The doctor who launched the alert and is now a sick person

M.V.L

On December 30, ophthalmologist Li Wenliang, 34, wrote an alarming message in his group of friends at the Faculty. Seven patients had been admitted to his hospital, all related to a fish market and with symptoms very similar to SARS, the epidemic caused by another coronavirus that killed almost 800 people in 2003.

He had no intention of disseminating the information beyond his circle of friends. He simply asked his former classmates to warn their families and be careful. But the message went viral. Four days later, the police accused him of spreading rumors, a charge that can carry up to seven years in China. Seven other doctors received the same accusation.

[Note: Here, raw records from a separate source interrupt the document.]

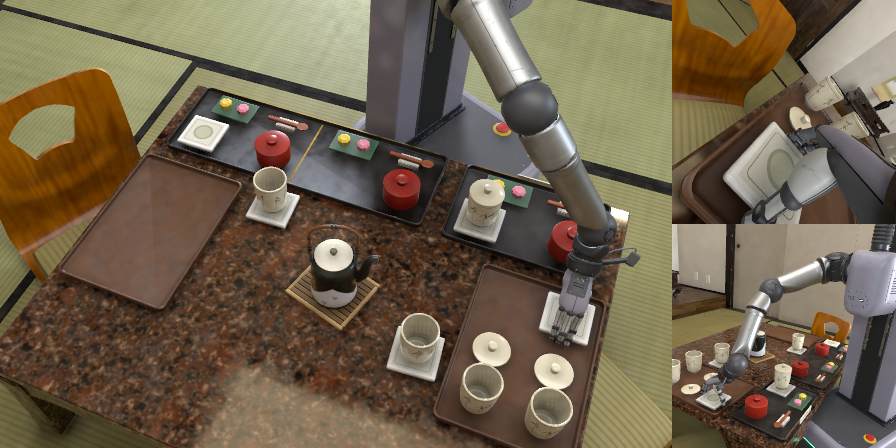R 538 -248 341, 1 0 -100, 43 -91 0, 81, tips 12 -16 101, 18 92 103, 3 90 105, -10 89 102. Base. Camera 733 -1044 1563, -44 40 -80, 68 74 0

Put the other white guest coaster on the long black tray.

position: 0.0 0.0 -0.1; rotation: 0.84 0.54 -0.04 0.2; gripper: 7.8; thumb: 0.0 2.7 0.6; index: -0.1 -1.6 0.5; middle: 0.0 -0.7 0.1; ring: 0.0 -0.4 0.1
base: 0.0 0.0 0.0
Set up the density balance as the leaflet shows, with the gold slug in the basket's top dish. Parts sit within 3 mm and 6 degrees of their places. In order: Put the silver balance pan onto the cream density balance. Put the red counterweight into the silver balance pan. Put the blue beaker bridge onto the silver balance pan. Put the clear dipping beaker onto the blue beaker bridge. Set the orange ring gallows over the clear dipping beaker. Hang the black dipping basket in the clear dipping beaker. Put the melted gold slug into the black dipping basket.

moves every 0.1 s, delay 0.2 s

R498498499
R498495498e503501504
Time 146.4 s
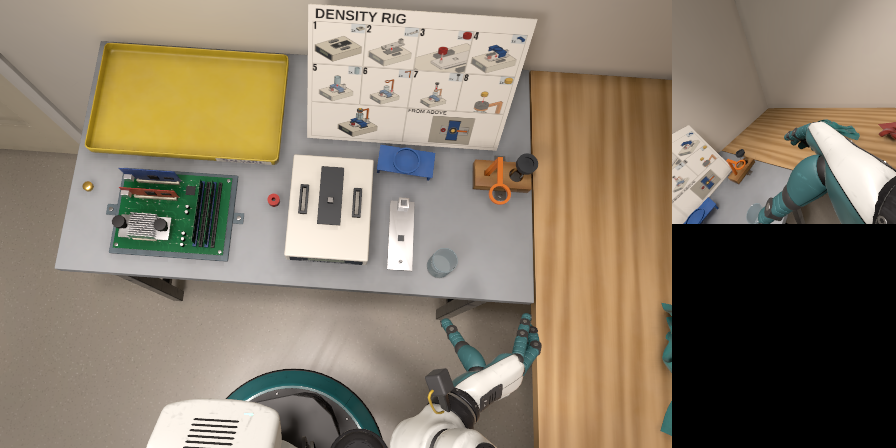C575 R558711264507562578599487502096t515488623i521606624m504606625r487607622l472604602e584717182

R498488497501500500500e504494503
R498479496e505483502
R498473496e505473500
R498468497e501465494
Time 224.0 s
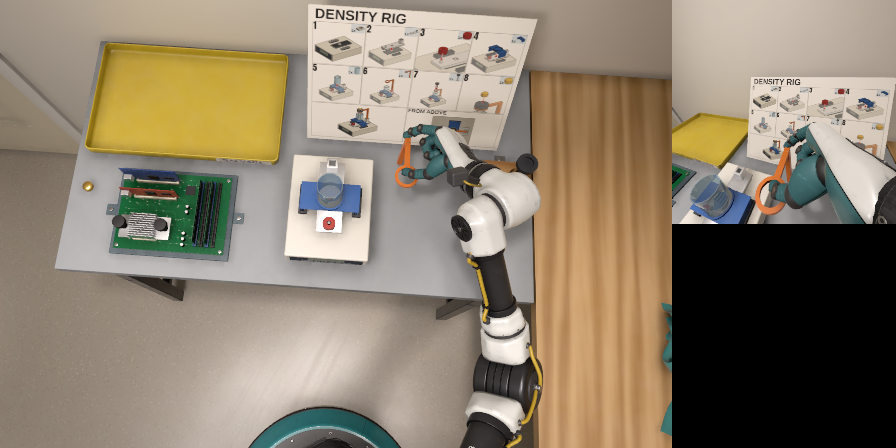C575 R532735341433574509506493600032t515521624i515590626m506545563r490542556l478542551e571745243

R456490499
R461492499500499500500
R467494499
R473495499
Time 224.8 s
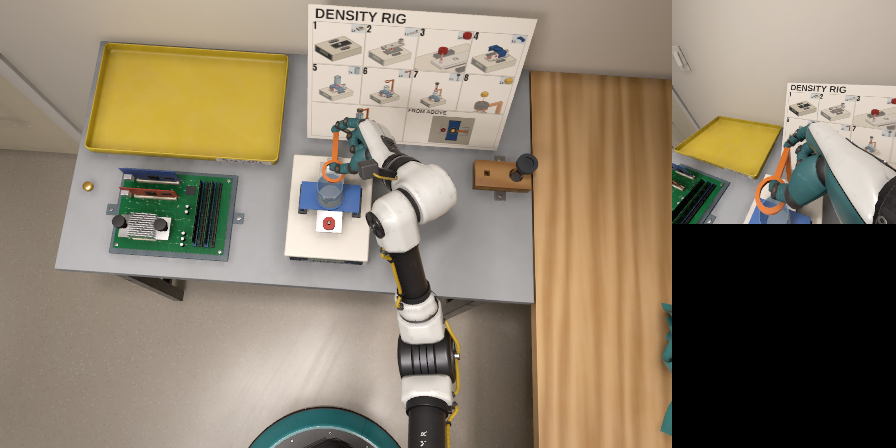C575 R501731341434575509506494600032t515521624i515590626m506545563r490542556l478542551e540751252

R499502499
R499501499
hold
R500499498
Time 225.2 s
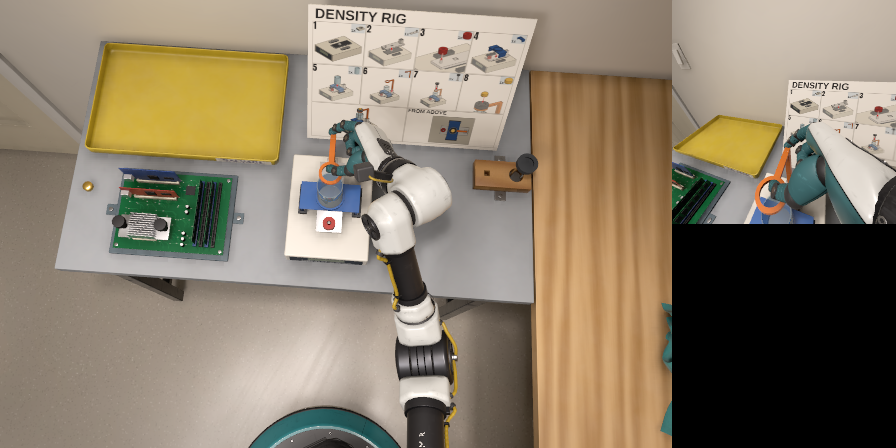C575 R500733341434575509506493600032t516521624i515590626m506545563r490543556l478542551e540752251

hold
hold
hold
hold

At the police station, the doctor had to sign a statement in which he admitted his fault and promised not to reoffend, before he was allowed to return home.

A few days later he treated a patient, not knowing that his patient was infected with the virus. On the 10th he began to show symptoms, and on the 12th he was admitted to a hospital, where his condition continued to worsen. Last Saturday he gave an interview to Caixin magazine. They had just confirmed his diagnosis: he had the coronavirus

Last Saturday, in an interview with Caixin magazine, Li revealed that he himself had contracted the disease. He had begun to feel sick on January 10, after treating an infected patient, and was admitted to a hospital.